Qu’adviendra-t-il de Marguerite Blais?

OPINIONS / Avant le point de presse quotidien du premier ministre Legault lundi dernier, un journaliste a précisé que la ministre responsable des Ainés, Marguerite Blais, ne voyait pas la nécessité de se présenter afin de donner des explications sur ce qui se passait dans les CHSLD et autres résidences pour personnes âgées, mais qu’on l’aurait «invitée» à venir quand même...

Contrairement à son assurance habituelle avec son grand sourire, elle était recroquevillée sur elle-même et semblait craintive vis-à-vis les questions qu’on pourrait lui poser. Effectivement, à la première question d’un journaliste qui lui demandait si elle était au courant de ce qui se passait dans ces CHSLD et résidences, elle a été sur la défensive en disant qu’elle a toujours eu à coeur le bien-être des personnes âgées et ce, depuis 1979, qu’elle était allée en politique sachant très bien que les politiciens sont souvent attaqués. Là n’était pas la question.
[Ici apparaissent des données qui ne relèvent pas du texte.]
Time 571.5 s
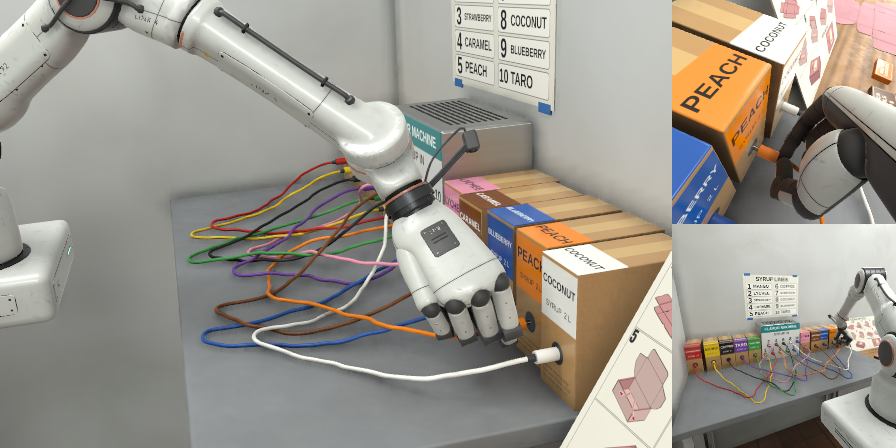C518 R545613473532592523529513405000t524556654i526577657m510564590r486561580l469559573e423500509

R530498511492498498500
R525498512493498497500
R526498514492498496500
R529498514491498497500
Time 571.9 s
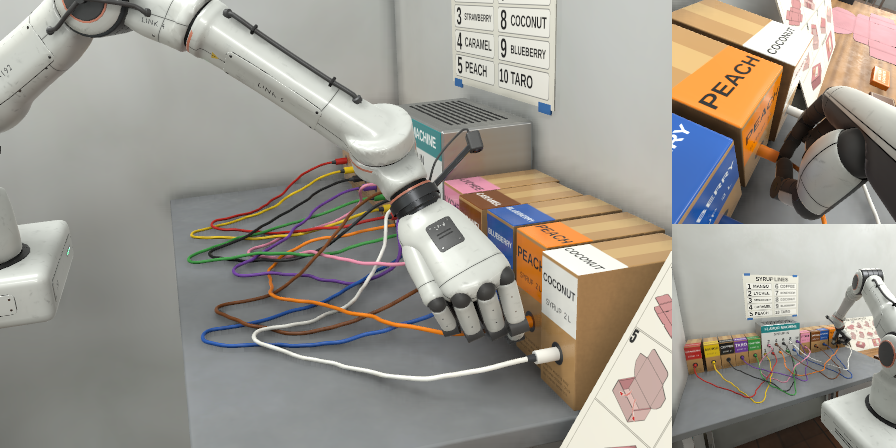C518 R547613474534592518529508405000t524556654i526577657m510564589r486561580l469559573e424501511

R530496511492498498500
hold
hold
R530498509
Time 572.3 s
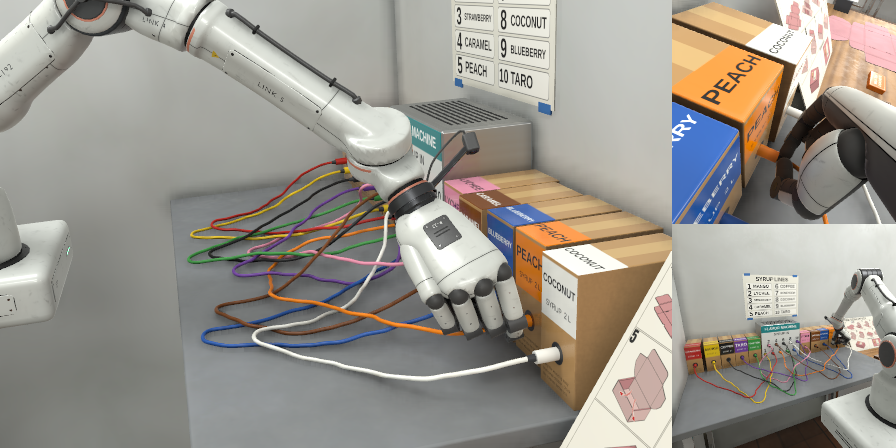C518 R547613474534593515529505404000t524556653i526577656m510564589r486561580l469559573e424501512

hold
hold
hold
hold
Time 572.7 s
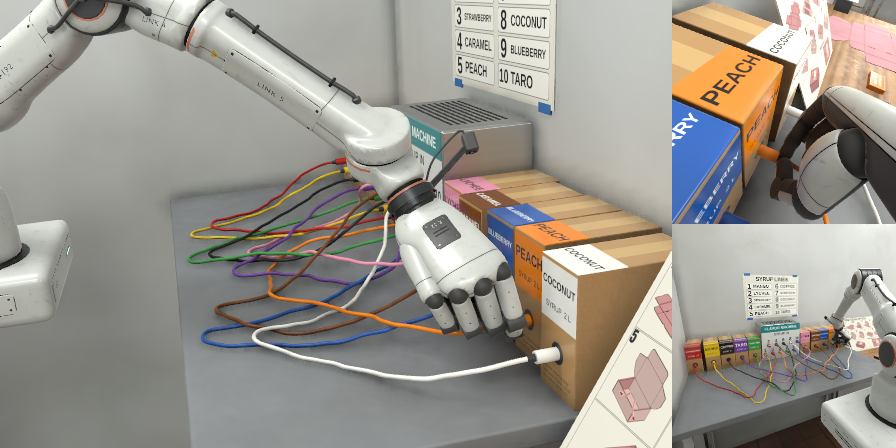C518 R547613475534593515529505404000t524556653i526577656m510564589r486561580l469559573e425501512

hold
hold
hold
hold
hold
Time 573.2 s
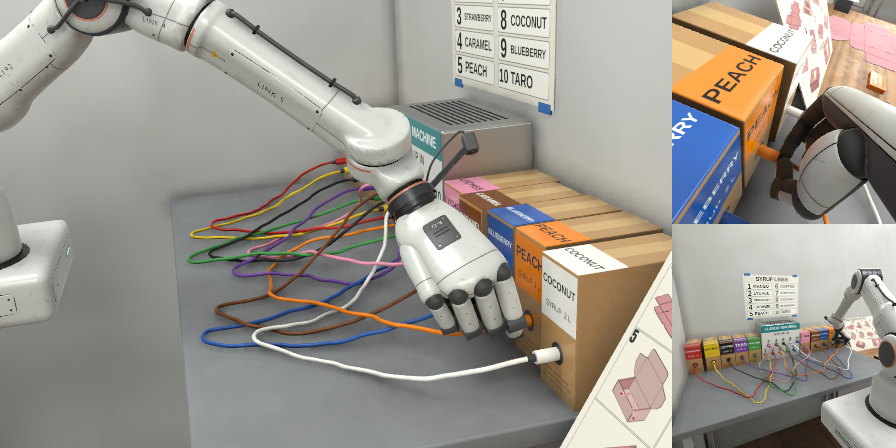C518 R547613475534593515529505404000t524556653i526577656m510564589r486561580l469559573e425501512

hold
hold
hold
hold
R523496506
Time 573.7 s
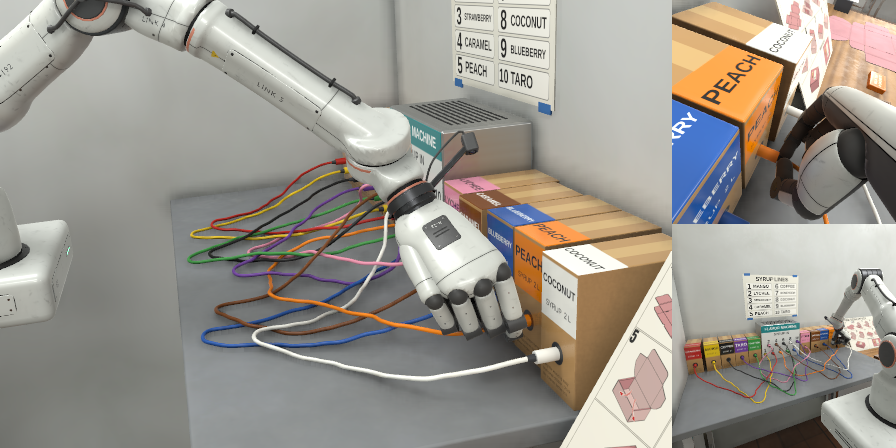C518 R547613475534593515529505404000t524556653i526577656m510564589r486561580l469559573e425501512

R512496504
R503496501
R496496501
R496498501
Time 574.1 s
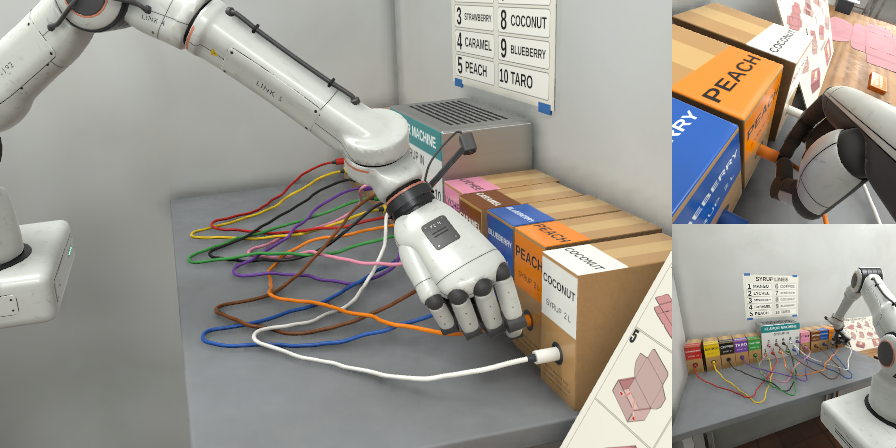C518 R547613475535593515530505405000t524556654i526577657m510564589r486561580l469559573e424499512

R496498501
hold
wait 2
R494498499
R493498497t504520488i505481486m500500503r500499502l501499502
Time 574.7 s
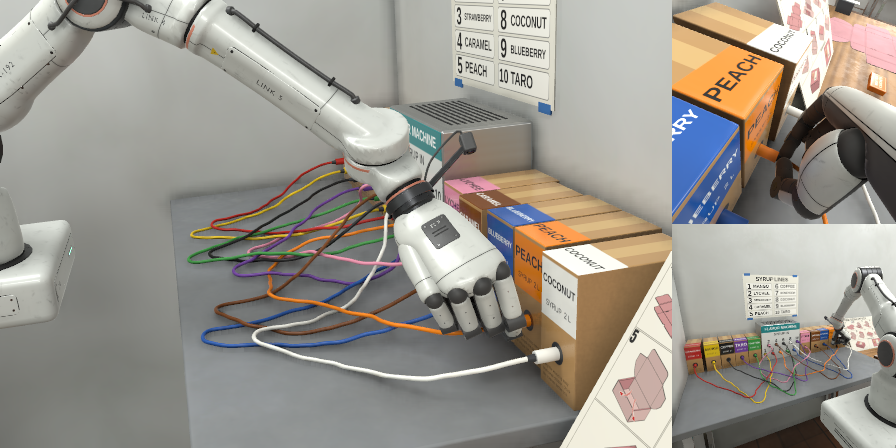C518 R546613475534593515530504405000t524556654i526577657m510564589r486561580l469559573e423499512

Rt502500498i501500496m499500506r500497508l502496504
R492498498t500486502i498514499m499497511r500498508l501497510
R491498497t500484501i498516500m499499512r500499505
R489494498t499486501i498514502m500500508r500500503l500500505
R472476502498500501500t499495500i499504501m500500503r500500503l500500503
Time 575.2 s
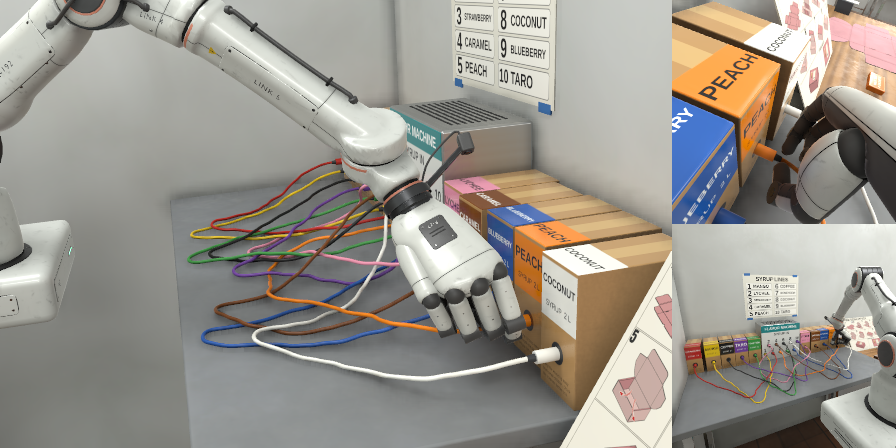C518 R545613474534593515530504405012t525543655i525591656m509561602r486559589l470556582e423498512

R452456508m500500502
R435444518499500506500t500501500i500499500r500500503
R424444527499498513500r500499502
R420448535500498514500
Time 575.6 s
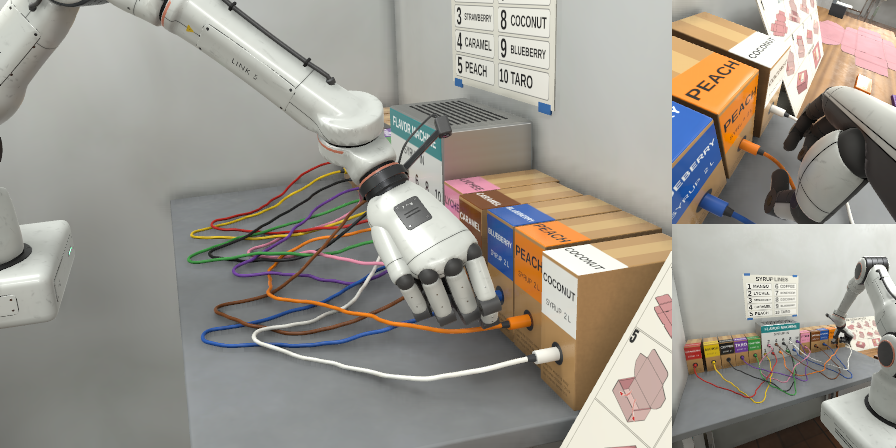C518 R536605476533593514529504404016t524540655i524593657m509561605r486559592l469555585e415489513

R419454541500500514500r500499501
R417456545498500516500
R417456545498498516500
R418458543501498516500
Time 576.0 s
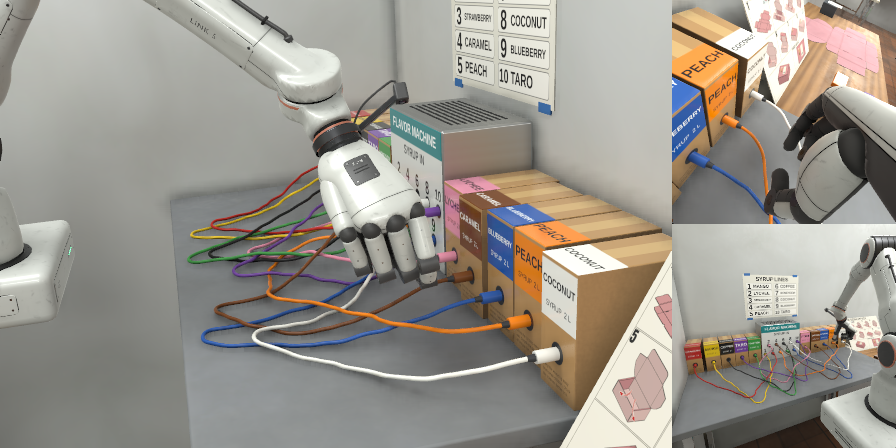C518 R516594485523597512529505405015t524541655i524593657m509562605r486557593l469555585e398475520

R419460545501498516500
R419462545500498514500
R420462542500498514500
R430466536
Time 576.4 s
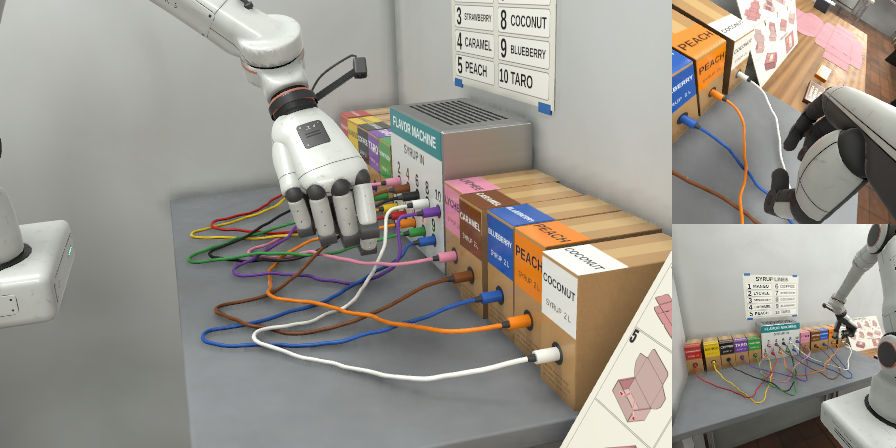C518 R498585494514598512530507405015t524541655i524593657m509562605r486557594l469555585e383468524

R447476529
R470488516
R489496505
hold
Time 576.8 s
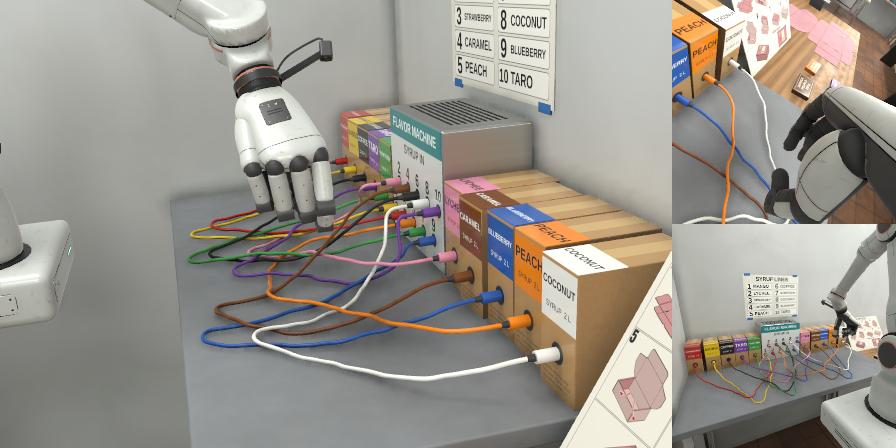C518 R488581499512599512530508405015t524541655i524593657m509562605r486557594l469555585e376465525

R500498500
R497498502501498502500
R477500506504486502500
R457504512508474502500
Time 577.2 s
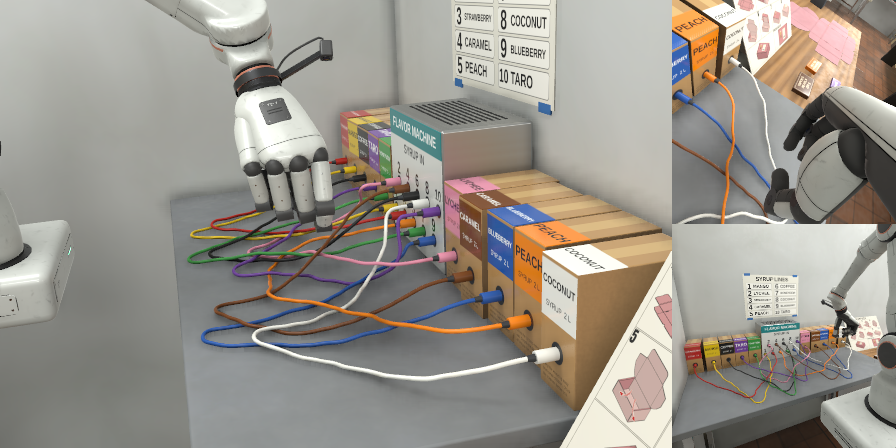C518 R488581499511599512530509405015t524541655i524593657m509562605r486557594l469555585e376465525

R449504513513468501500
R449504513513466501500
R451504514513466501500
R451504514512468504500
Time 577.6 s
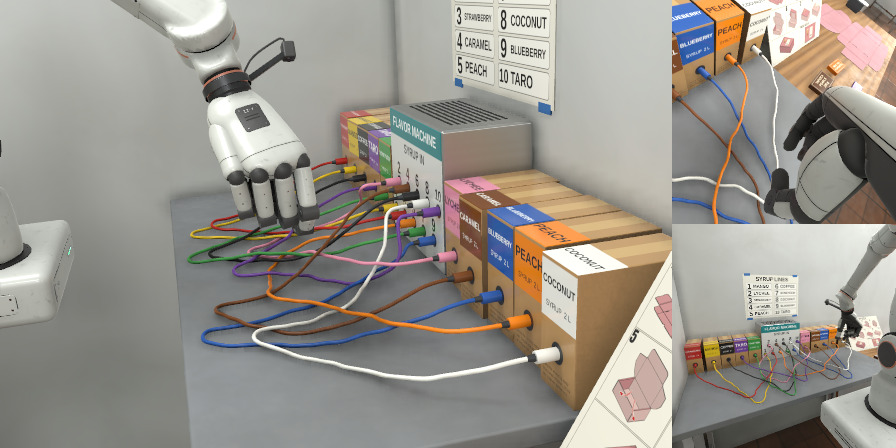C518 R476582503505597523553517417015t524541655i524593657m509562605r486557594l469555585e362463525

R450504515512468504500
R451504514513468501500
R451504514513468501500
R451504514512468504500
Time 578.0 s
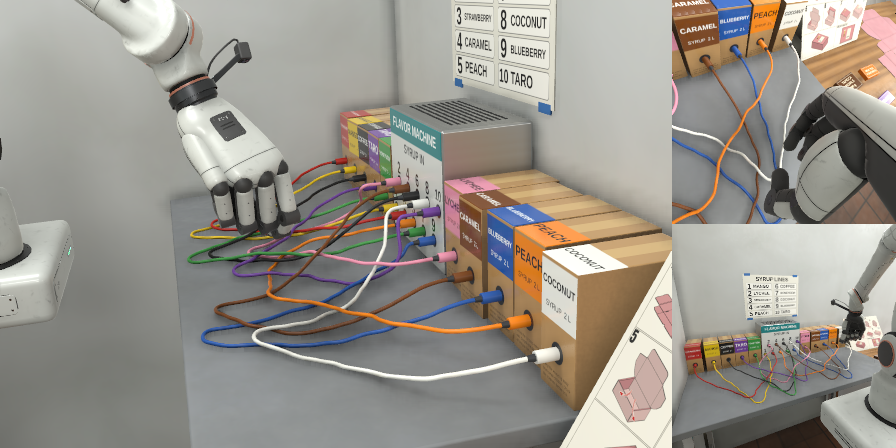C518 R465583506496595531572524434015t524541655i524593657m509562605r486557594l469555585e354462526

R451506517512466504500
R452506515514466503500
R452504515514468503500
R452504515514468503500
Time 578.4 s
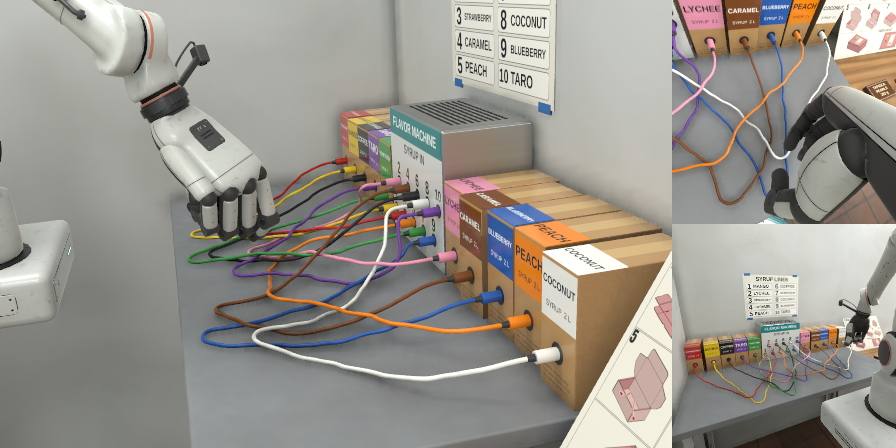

Afin dêtre plus explicite, une deuxième question lui fut posée à savoir ce qu’elle y avait découvert. Selon elle, des changements avaient été suggérés et exécutés pas la suite... que des enquêteurs visitaient tout au cours de l’année ces endroits pour des raisons que l’on ne connaît pas. N’eût été des interrogations des familles affligées par le décès de l’un des leurs, on n’aurait jamais su ce qui s`y passait. Le citoyen ordinaire peut aussi se poser des questions sur ces enquêtes. Peu importe que ce soit au sujet des CHSLD, des résidences privées subventionnées ou non, la loi doit être la même pour tout le monde.

Comment ces visites des enquêteurs sont-elles faites? Est-ce qu’on prévient d’avance leurs visites? Ou si on arrive à l’improviste? La différence est grande. Si les dirigeants sont prévenus, ils ont le temps d’embellir leur environnement, personnel souriant même si leur tâche est difficile et peu payée, sans oublier qu’on les a peut-être prévenus de ne pas s’ouvrir la bouche aux questions demandées. Si une visite est faite à l’heure du repas, on aura certainement mis une table gastronomique et le lendemain, retour aux boulettes de viande. Quant à la salubrité des chambres, quand fait-on le ménage? Quand change-t-on les draps? Quand les personnes très âgées et handicapées sont-elles bousculées pour convenir aux règles de la maison et libérer au plus vite quelques employés pressés de finir leur quart de travail? Les enquêteurs ne sont pas là lorsque ces choses arrivent quotidiennement. Toutes les résidences incluant les CHSLD ne sont pas mal administrées; il ne suffit de quelques-unes et de savoir où elles se trouvent. De là le travail des enquêteurs.

Le même soir, à l’émission 24/60 animée par Anne-Marie Dussault, cette dernière a bombardé de questions la ministre Blais qui ne savait pas au juste quoi répondre et vraisemblablement, le courant ne passait pas entre les deux femmes. Après une quinzaine de minutes, la fin de l’entrevue fut abrupte.

La dernière question que l’on puisse se poser est la suivante: qu’adviendra-t-il de Marguerite Blais? Elle est loin d’avoir l’assurance de la ministre McCann qui n’a pas peur des questions.